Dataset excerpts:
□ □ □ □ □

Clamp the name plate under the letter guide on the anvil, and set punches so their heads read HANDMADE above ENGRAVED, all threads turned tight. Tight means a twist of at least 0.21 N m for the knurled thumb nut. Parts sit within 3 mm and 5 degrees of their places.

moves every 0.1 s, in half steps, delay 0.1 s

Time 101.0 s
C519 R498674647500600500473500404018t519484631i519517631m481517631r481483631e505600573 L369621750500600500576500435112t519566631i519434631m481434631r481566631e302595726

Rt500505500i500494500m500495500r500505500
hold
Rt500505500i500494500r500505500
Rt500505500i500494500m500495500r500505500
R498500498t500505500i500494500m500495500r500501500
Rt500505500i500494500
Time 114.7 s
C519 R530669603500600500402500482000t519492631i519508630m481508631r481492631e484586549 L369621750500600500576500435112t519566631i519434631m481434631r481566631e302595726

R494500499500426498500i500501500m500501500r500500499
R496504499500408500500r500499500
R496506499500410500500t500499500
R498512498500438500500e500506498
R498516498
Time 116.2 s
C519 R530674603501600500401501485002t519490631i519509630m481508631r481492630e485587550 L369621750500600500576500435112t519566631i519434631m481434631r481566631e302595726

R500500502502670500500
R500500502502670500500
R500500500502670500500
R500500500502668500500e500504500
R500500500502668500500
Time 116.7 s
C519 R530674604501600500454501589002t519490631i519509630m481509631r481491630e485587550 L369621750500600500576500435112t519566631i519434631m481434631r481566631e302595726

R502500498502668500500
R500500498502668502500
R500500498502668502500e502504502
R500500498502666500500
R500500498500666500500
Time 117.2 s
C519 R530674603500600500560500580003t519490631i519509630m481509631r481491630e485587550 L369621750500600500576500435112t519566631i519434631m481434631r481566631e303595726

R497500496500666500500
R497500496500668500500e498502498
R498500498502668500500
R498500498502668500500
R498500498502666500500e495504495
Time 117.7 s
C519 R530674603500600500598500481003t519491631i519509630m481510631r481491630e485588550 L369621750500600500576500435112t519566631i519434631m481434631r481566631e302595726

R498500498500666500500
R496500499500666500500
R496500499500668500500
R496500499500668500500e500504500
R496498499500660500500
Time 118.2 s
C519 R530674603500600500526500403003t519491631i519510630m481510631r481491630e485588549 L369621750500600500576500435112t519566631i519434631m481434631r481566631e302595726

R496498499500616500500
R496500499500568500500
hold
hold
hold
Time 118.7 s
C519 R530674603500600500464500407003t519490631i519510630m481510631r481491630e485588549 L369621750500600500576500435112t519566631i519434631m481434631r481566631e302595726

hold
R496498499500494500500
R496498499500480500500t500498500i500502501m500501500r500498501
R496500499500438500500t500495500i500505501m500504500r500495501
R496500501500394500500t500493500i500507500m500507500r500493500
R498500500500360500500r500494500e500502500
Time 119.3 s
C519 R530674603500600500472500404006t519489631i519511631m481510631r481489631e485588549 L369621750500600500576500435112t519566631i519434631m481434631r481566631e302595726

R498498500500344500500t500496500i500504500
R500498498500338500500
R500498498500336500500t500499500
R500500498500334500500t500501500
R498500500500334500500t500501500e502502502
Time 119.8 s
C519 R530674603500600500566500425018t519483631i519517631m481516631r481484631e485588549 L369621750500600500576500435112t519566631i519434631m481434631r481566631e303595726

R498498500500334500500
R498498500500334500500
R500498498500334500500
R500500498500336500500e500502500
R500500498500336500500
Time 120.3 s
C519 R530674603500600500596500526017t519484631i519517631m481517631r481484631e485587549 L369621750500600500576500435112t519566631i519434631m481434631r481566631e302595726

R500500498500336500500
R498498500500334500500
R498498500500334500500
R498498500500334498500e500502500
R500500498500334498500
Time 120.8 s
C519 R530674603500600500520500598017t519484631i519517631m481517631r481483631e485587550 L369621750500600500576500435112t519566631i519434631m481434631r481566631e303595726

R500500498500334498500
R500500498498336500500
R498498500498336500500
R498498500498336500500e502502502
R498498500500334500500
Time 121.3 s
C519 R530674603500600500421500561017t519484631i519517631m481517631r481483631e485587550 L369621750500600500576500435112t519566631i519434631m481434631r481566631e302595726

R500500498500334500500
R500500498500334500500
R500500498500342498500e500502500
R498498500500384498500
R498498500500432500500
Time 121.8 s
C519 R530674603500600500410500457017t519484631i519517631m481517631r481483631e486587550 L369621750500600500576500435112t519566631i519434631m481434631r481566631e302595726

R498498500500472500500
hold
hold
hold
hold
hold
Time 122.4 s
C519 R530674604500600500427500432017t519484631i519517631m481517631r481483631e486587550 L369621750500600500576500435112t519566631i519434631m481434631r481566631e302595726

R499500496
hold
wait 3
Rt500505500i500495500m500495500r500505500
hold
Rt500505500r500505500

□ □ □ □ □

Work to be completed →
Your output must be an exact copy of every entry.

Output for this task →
Clamp the name plate under the letter guide on the anvil, and set punches so their heads read HANDMADE above ENGRAVED, all threads turned tight. Tight means a twist of at least 0.21 N m for the knurled thumb nut. Parts sit within 3 mm and 5 degrees of their places.

moves every 0.1 s, in half steps, delay 0.1 s

Time 101.0 s
C519 R498674647500600500473500404018t519484631i519517631m481517631r481483631e505600573 L369621750500600500576500435112t519566631i519434631m481434631r481566631e302595726

Rt500505500i500494500m500495500r500505500
hold
Rt500505500i500494500r500505500
Rt500505500i500494500m500495500r500505500
R498500498t500505500i500494500m500495500r500501500
Rt500505500i500494500
Time 114.7 s
C519 R530669603500600500402500482000t519492631i519508630m481508631r481492631e484586549 L369621750500600500576500435112t519566631i519434631m481434631r481566631e302595726

R494500499500426498500i500501500m500501500r500500499
R496504499500408500500r500499500
R496506499500410500500t500499500
R498512498500438500500e500506498
R498516498
Time 116.2 s
C519 R530674603501600500401501485002t519490631i519509630m481508631r481492630e485587550 L369621750500600500576500435112t519566631i519434631m481434631r481566631e302595726

R500500502502670500500
R500500502502670500500
R500500500502670500500
R500500500502668500500e500504500
R500500500502668500500
Time 116.7 s
C519 R530674604501600500454501589002t519490631i519509630m481509631r481491630e485587550 L369621750500600500576500435112t519566631i519434631m481434631r481566631e302595726

R502500498502668500500
R500500498502668502500
R500500498502668502500e502504502
R500500498502666500500
R500500498500666500500
Time 117.2 s
C519 R530674603500600500560500580003t519490631i519509630m481509631r481491630e485587550 L369621750500600500576500435112t519566631i519434631m481434631r481566631e303595726

R497500496500666500500
R497500496500668500500e498502498
R498500498502668500500
R498500498502668500500
R498500498502666500500e495504495
Time 117.7 s
C519 R530674603500600500598500481003t519491631i519509630m481510631r481491630e485588550 L369621750500600500576500435112t519566631i519434631m481434631r481566631e302595726

R498500498500666500500
R496500499500666500500
R496500499500668500500
R496500499500668500500e500504500
R496498499500660500500
Time 118.2 s
C519 R530674603500600500526500403003t519491631i519510630m481510631r481491630e485588549 L369621750500600500576500435112t519566631i519434631m481434631r481566631e302595726

R496498499500616500500
R496500499500568500500
hold
hold
hold
Time 118.7 s
C519 R530674603500600500464500407003t519490631i519510630m481510631r481491630e485588549 L369621750500600500576500435112t519566631i519434631m481434631r481566631e302595726

hold
R496498499500494500500
R496498499500480500500t500498500i500502501m500501500r500498501
R496500499500438500500t500495500i500505501m500504500r500495501
R496500501500394500500t500493500i500507500m500507500r500493500
R498500500500360500500r500494500e500502500
Time 119.3 s
C519 R530674603500600500472500404006t519489631i519511631m481510631r481489631e485588549 L369621750500600500576500435112t519566631i519434631m481434631r481566631e302595726

R498498500500344500500t500496500i500504500
R500498498500338500500
R500498498500336500500t500499500
R500500498500334500500t500501500
R498500500500334500500t500501500e502502502
Time 119.8 s
C519 R530674603500600500566500425018t519483631i519517631m481516631r481484631e485588549 L369621750500600500576500435112t519566631i519434631m481434631r481566631e303595726

R498498500500334500500
R498498500500334500500
R500498498500334500500
R500500498500336500500e500502500
R500500498500336500500
Time 120.3 s
C519 R530674603500600500596500526017t519484631i519517631m481517631r481484631e485587549 L369621750500600500576500435112t519566631i519434631m481434631r481566631e302595726

R500500498500336500500
R498498500500334500500
R498498500500334500500
R498498500500334498500e500502500
R500500498500334498500
Time 120.8 s
C519 R530674603500600500520500598017t519484631i519517631m481517631r481483631e485587550 L369621750500600500576500435112t519566631i519434631m481434631r481566631e303595726

R500500498500334498500
R500500498498336500500
R498498500498336500500
R498498500498336500500e502502502
R498498500500334500500
Time 121.3 s
C519 R530674603500600500421500561017t519484631i519517631m481517631r481483631e485587550 L369621750500600500576500435112t519566631i519434631m481434631r481566631e302595726

R500500498500334500500
R500500498500334500500
R500500498500342498500e500502500
R498498500500384498500
R498498500500432500500
Time 121.8 s
C519 R530674603500600500410500457017t519484631i519517631m481517631r481483631e486587550 L369621750500600500576500435112t519566631i519434631m481434631r481566631e302595726

R498498500500472500500
hold
hold
hold
hold
hold
Time 122.4 s
C519 R530674604500600500427500432017t519484631i519517631m481517631r481483631e486587550 L369621750500600500576500435112t519566631i519434631m481434631r481566631e302595726

R499500496
hold
wait 3
Rt500505500i500495500m500495500r500505500
hold
Rt500505500r500505500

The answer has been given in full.